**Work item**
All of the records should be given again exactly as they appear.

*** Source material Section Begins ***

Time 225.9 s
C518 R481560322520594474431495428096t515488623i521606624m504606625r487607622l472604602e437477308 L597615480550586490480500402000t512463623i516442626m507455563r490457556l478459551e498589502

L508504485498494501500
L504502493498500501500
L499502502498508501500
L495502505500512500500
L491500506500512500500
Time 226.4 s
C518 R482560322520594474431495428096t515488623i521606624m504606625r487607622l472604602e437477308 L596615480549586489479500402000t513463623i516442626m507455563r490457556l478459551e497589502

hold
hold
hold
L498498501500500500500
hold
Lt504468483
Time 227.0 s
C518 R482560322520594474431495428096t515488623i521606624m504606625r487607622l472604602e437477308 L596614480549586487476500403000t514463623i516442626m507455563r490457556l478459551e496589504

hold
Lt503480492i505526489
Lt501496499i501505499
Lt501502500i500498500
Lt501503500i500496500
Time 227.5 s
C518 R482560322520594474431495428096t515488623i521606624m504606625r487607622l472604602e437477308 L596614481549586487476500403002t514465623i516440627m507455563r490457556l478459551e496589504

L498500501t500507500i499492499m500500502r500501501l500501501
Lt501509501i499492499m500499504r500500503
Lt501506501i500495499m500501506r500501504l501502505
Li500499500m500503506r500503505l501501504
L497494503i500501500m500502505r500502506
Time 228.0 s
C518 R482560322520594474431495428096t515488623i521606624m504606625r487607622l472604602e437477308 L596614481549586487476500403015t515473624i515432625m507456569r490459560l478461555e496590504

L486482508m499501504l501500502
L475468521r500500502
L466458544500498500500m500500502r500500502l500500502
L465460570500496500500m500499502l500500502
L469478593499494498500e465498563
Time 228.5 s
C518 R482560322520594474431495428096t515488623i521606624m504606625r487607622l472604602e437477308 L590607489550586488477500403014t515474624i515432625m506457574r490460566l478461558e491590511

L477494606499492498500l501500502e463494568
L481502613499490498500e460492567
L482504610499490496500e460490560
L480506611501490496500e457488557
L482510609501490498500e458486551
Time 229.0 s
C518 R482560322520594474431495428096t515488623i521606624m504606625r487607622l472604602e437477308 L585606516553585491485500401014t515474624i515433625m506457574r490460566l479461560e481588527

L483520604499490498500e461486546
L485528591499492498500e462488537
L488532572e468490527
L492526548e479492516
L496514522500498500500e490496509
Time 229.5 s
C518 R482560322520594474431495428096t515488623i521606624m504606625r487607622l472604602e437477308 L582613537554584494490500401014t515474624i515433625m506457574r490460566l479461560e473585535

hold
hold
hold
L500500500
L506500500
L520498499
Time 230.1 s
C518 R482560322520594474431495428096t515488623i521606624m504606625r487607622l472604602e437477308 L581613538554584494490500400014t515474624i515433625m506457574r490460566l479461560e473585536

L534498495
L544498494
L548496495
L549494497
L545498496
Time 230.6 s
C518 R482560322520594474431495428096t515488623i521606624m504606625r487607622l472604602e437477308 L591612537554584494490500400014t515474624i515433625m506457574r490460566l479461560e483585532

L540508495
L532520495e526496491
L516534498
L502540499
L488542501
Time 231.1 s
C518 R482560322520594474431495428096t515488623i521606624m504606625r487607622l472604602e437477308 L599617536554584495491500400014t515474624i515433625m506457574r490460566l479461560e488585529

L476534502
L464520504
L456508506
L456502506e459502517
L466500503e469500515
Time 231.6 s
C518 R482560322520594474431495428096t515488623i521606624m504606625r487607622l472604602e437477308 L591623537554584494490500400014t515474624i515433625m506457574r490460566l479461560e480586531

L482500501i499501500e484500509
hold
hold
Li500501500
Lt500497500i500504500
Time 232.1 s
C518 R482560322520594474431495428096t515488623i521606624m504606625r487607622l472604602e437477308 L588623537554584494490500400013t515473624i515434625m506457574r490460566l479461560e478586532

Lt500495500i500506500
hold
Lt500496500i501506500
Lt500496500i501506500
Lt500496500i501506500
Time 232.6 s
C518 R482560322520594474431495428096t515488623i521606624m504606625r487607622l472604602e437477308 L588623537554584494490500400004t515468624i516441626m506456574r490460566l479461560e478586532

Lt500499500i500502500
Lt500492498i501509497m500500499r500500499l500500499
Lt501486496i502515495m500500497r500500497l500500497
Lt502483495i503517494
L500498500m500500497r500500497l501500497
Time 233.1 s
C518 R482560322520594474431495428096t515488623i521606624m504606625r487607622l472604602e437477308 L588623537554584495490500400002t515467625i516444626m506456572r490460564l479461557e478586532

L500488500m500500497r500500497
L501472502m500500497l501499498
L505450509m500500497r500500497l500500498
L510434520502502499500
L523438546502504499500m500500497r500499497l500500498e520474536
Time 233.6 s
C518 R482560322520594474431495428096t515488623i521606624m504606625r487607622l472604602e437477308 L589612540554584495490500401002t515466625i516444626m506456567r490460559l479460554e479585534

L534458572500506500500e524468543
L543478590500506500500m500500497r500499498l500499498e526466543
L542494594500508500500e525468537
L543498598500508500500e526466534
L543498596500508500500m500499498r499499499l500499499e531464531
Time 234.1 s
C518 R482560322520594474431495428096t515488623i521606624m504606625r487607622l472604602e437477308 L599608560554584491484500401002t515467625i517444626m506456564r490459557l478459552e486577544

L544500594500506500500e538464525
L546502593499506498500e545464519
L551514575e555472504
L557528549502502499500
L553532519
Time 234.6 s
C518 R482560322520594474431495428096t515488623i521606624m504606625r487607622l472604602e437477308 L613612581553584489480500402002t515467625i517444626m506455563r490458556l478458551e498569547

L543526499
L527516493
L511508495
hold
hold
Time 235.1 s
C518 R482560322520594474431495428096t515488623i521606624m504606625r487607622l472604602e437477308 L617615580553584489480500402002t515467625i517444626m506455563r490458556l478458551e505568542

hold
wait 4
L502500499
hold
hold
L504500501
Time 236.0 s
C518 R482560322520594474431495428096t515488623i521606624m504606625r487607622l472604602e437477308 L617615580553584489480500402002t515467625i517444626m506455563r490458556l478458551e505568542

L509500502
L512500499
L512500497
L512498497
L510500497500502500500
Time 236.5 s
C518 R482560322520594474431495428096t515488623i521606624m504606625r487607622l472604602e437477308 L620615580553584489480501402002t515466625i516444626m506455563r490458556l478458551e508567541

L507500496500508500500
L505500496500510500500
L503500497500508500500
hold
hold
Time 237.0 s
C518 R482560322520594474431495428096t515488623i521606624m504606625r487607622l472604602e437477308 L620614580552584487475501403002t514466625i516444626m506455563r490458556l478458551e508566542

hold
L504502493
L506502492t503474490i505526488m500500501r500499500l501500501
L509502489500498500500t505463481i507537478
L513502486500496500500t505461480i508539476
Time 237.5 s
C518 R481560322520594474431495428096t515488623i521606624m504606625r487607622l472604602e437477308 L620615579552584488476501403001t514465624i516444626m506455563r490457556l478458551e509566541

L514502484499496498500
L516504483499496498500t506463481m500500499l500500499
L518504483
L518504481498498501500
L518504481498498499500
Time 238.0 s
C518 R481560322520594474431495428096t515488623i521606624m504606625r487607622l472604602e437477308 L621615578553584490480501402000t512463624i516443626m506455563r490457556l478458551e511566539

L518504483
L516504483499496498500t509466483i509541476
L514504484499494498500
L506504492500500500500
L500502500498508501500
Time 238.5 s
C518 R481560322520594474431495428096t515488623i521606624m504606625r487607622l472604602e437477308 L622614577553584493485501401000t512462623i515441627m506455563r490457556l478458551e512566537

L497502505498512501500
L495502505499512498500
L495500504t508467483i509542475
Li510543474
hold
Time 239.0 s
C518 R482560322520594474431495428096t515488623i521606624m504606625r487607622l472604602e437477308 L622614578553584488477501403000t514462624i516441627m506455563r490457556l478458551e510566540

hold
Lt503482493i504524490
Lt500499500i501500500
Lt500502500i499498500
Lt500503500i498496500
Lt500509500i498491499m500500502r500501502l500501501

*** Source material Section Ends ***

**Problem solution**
Time 225.9 s
C518 R481560322520594474431495428096t515488623i521606624m504606625r487607622l472604602e437477308 L597615480550586490480500402000t512463623i516442626m507455563r490457556l478459551e498589502

L508504485498494501500
L504502493498500501500
L499502502498508501500
L495502505500512500500
L491500506500512500500
Time 226.4 s
C518 R482560322520594474431495428096t515488623i521606624m504606625r487607622l472604602e437477308 L596615480549586489479500402000t513463623i516442626m507455563r490457556l478459551e497589502

hold
hold
hold
L498498501500500500500
hold
Lt504468483
Time 227.0 s
C518 R482560322520594474431495428096t515488623i521606624m504606625r487607622l472604602e437477308 L596614480549586487476500403000t514463623i516442626m507455563r490457556l478459551e496589504

hold
Lt503480492i505526489
Lt501496499i501505499
Lt501502500i500498500
Lt501503500i500496500
Time 227.5 s
C518 R482560322520594474431495428096t515488623i521606624m504606625r487607622l472604602e437477308 L596614481549586487476500403002t514465623i516440627m507455563r490457556l478459551e496589504

L498500501t500507500i499492499m500500502r500501501l500501501
Lt501509501i499492499m500499504r500500503
Lt501506501i500495499m500501506r500501504l501502505
Li500499500m500503506r500503505l501501504
L497494503i500501500m500502505r500502506
Time 228.0 s
C518 R482560322520594474431495428096t515488623i521606624m504606625r487607622l472604602e437477308 L596614481549586487476500403015t515473624i515432625m507456569r490459560l478461555e496590504

L486482508m499501504l501500502
L475468521r500500502
L466458544500498500500m500500502r500500502l500500502
L465460570500496500500m500499502l500500502
L469478593499494498500e465498563
Time 228.5 s
C518 R482560322520594474431495428096t515488623i521606624m504606625r487607622l472604602e437477308 L590607489550586488477500403014t515474624i515432625m506457574r490460566l478461558e491590511

L477494606499492498500l501500502e463494568
L481502613499490498500e460492567
L482504610499490496500e460490560
L480506611501490496500e457488557
L482510609501490498500e458486551
Time 229.0 s
C518 R482560322520594474431495428096t515488623i521606624m504606625r487607622l472604602e437477308 L585606516553585491485500401014t515474624i515433625m506457574r490460566l479461560e481588527

L483520604499490498500e461486546
L485528591499492498500e462488537
L488532572e468490527
L492526548e479492516
L496514522500498500500e490496509
Time 229.5 s
C518 R482560322520594474431495428096t515488623i521606624m504606625r487607622l472604602e437477308 L582613537554584494490500401014t515474624i515433625m506457574r490460566l479461560e473585535

hold
hold
hold
L500500500
L506500500
L520498499
Time 230.1 s
C518 R482560322520594474431495428096t515488623i521606624m504606625r487607622l472604602e437477308 L581613538554584494490500400014t515474624i515433625m506457574r490460566l479461560e473585536

L534498495
L544498494
L548496495
L549494497
L545498496
Time 230.6 s
C518 R482560322520594474431495428096t515488623i521606624m504606625r487607622l472604602e437477308 L591612537554584494490500400014t515474624i515433625m506457574r490460566l479461560e483585532

L540508495
L532520495e526496491
L516534498
L502540499
L488542501
Time 231.1 s
C518 R482560322520594474431495428096t515488623i521606624m504606625r487607622l472604602e437477308 L599617536554584495491500400014t515474624i515433625m506457574r490460566l479461560e488585529

L476534502
L464520504
L456508506
L456502506e459502517
L466500503e469500515
Time 231.6 s
C518 R482560322520594474431495428096t515488623i521606624m504606625r487607622l472604602e437477308 L591623537554584494490500400014t515474624i515433625m506457574r490460566l479461560e480586531

L482500501i499501500e484500509
hold
hold
Li500501500
Lt500497500i500504500
Time 232.1 s
C518 R482560322520594474431495428096t515488623i521606624m504606625r487607622l472604602e437477308 L588623537554584494490500400013t515473624i515434625m506457574r490460566l479461560e478586532

Lt500495500i500506500
hold
Lt500496500i501506500
Lt500496500i501506500
Lt500496500i501506500
Time 232.6 s
C518 R482560322520594474431495428096t515488623i521606624m504606625r487607622l472604602e437477308 L588623537554584494490500400004t515468624i516441626m506456574r490460566l479461560e478586532

Lt500499500i500502500
Lt500492498i501509497m500500499r500500499l500500499
Lt501486496i502515495m500500497r500500497l500500497
Lt502483495i503517494
L500498500m500500497r500500497l501500497
Time 233.1 s
C518 R482560322520594474431495428096t515488623i521606624m504606625r487607622l472604602e437477308 L588623537554584495490500400002t515467625i516444626m506456572r490460564l479461557e478586532

L500488500m500500497r500500497
L501472502m500500497l501499498
L505450509m500500497r500500497l500500498
L510434520502502499500
L523438546502504499500m500500497r500499497l500500498e520474536
Time 233.6 s
C518 R482560322520594474431495428096t515488623i521606624m504606625r487607622l472604602e437477308 L589612540554584495490500401002t515466625i516444626m506456567r490460559l479460554e479585534

L534458572500506500500e524468543
L543478590500506500500m500500497r500499498l500499498e526466543
L542494594500508500500e525468537
L543498598500508500500e526466534
L543498596500508500500m500499498r499499499l500499499e531464531
Time 234.1 s
C518 R482560322520594474431495428096t515488623i521606624m504606625r487607622l472604602e437477308 L599608560554584491484500401002t515467625i517444626m506456564r490459557l478459552e486577544

L544500594500506500500e538464525
L546502593499506498500e545464519
L551514575e555472504
L557528549502502499500
L553532519
Time 234.6 s
C518 R482560322520594474431495428096t515488623i521606624m504606625r487607622l472604602e437477308 L613612581553584489480500402002t515467625i517444626m506455563r490458556l478458551e498569547

L543526499
L527516493
L511508495
hold
hold
Time 235.1 s
C518 R482560322520594474431495428096t515488623i521606624m504606625r487607622l472604602e437477308 L617615580553584489480500402002t515467625i517444626m506455563r490458556l478458551e505568542

hold
wait 4
L502500499
hold
hold
L504500501
Time 236.0 s
C518 R482560322520594474431495428096t515488623i521606624m504606625r487607622l472604602e437477308 L617615580553584489480500402002t515467625i517444626m506455563r490458556l478458551e505568542

L509500502
L512500499
L512500497
L512498497
L510500497500502500500
Time 236.5 s
C518 R482560322520594474431495428096t515488623i521606624m504606625r487607622l472604602e437477308 L620615580553584489480501402002t515466625i516444626m506455563r490458556l478458551e508567541

L507500496500508500500
L505500496500510500500
L503500497500508500500
hold
hold
Time 237.0 s
C518 R482560322520594474431495428096t515488623i521606624m504606625r487607622l472604602e437477308 L620614580552584487475501403002t514466625i516444626m506455563r490458556l478458551e508566542

hold
L504502493
L506502492t503474490i505526488m500500501r500499500l501500501
L509502489500498500500t505463481i507537478
L513502486500496500500t505461480i508539476
Time 237.5 s
C518 R481560322520594474431495428096t515488623i521606624m504606625r487607622l472604602e437477308 L620615579552584488476501403001t514465624i516444626m506455563r490457556l478458551e509566541

L514502484499496498500
L516504483499496498500t506463481m500500499l500500499
L518504483
L518504481498498501500
L518504481498498499500
Time 238.0 s
C518 R481560322520594474431495428096t515488623i521606624m504606625r487607622l472604602e437477308 L621615578553584490480501402000t512463624i516443626m506455563r490457556l478458551e511566539

L518504483
L516504483499496498500t509466483i509541476
L514504484499494498500
L506504492500500500500
L500502500498508501500
Time 238.5 s
C518 R481560322520594474431495428096t515488623i521606624m504606625r487607622l472604602e437477308 L622614577553584493485501401000t512462623i515441627m506455563r490457556l478458551e512566537

L497502505498512501500
L495502505499512498500
L495500504t508467483i509542475
Li510543474
hold
Time 239.0 s
C518 R482560322520594474431495428096t515488623i521606624m504606625r487607622l472604602e437477308 L622614578553584488477501403000t514462624i516441627m506455563r490457556l478458551e510566540

hold
Lt503482493i504524490
Lt500499500i501500500
Lt500502500i499498500
Lt500503500i498496500
Lt500509500i498491499m500500502r500501502l500501501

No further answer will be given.